Unsurprisingly, Squali will also be keeping an eye out for any reference to Facebook’s controversial news feed shift. FB CEO Mark Zuckerberg announced earlier this month that it was changing its algorithms to prioritize posts from friends and family over public content. While investors may view this shift negatively (it could cause decelerating revenues), Squali sees this as a savvy move. He says: “In our view, Facebook is making these changes from a position of strength as it is prioritizing long-term user experience and satisfaction over short-term monetization.” Indeed Squali believes that in the long-run the move could actually benefit advertisers as users may end up engaging with the platform in a more active manner.
Squali has retained his $240 price target- placing him above consensus as he is anticipating 26% upside potential. His price target is based on an assumption of 2017-2022 revenue CAGR of 26%, reaching ~$130 billion in 2022 and EBITDA CAGR of ~25% reaching ~$80 billion in 2022.
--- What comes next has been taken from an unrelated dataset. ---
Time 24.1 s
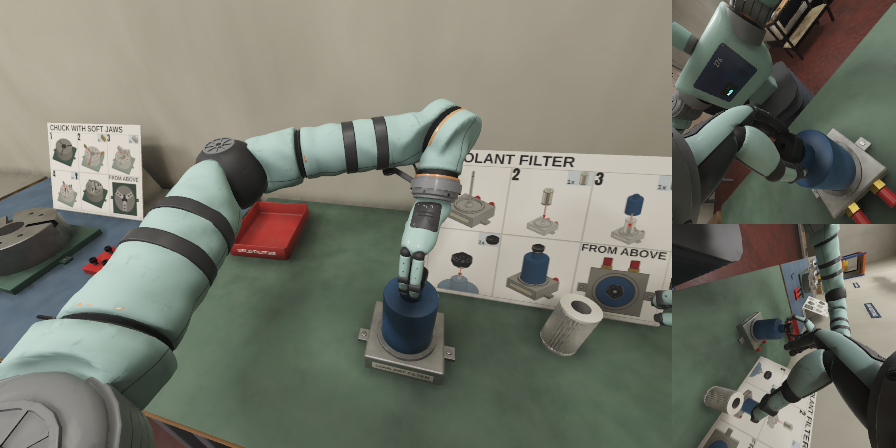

TipRanks ranks FB as a ‘Strong Buy’ stock based on no less than 29 recent buy ratings. This is versus just 1 hold rating and 1 sell rating in the same time period. Meanwhile, the average analyst price target of $218.41 suggests an upside potential of 16.5% from the current share price.
Alibaba Group Holding Ltd
Chinese e-commerce king Alibaba is out with its fiscal third quarter results on February 1. For the quarter, Squali is expecting revenue of $11,981M (+56% Y/Y), with EPS of $1.79 and EBITDA of $4,900M. In both revenue and EPS he is more bullish than consensus and notes that “weakness in the US dollar relative the RMB should create an FX tailwind in 3Q18.”
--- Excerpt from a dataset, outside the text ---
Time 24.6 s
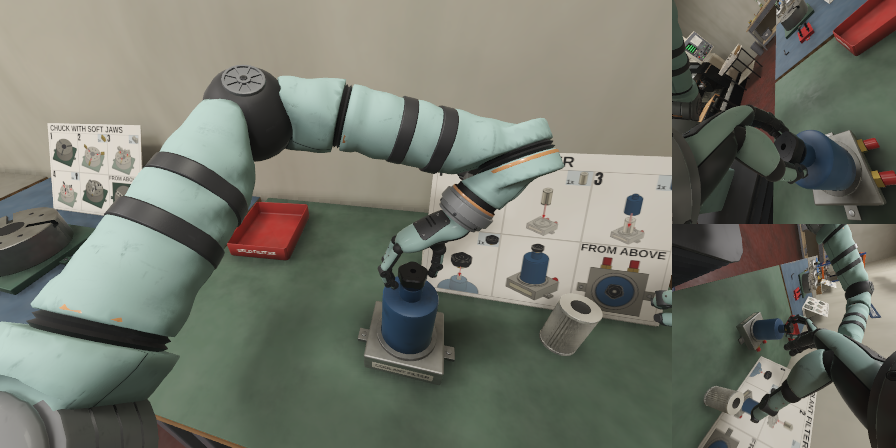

Chinese retail growth is very healthy says Squali, as he points to a particularly robust Singles Day performance for Alibaba. Indeed, the company’s hugely successful Singles Day statistics impressed the market- backed by strong Chinese consumer buying, 4x growth in global brands and increased mobile-based shopping. This leads him to boost his revenue estimates for the quarter up to $11.98 billion from $11.55 billion previously. He also expects monetization to show improvement due to tweaks on mobile and desktop, with active user growth also set to increase 11% year-over-year.
Squali also points out that investments are high- hence his lowers EBITDA estimates versus the Street- but also accepts that this comes from a position of strength. According to Squali this is “driven by full consolidation of Cainiao, increased investments in New Retail, international expansion, and content.” In a widely applauded move, BABA increased its stake in logistics company Cainiao to51% from 47% for $807 million. BABA also announced its intention to invest $15.2 billion in the company over the next five years to aggressively expand and strengthen its global logistics network.
Net net, Squali ramps up his price target from $210 to $240 (18% upside potential). He explains that “our $240 DCF-derived PT is based on ~32% revenue CAGR, and long-term EBITDA margin of ~49% by 2024.”
In the last three months, BABA has scored 100% buy ratings. These 18 bullish analysts have a $224.87 average analyst price target- suggesting over 11% upside from the current share price. Like with FB Squali turns out to be more bullish than consensus.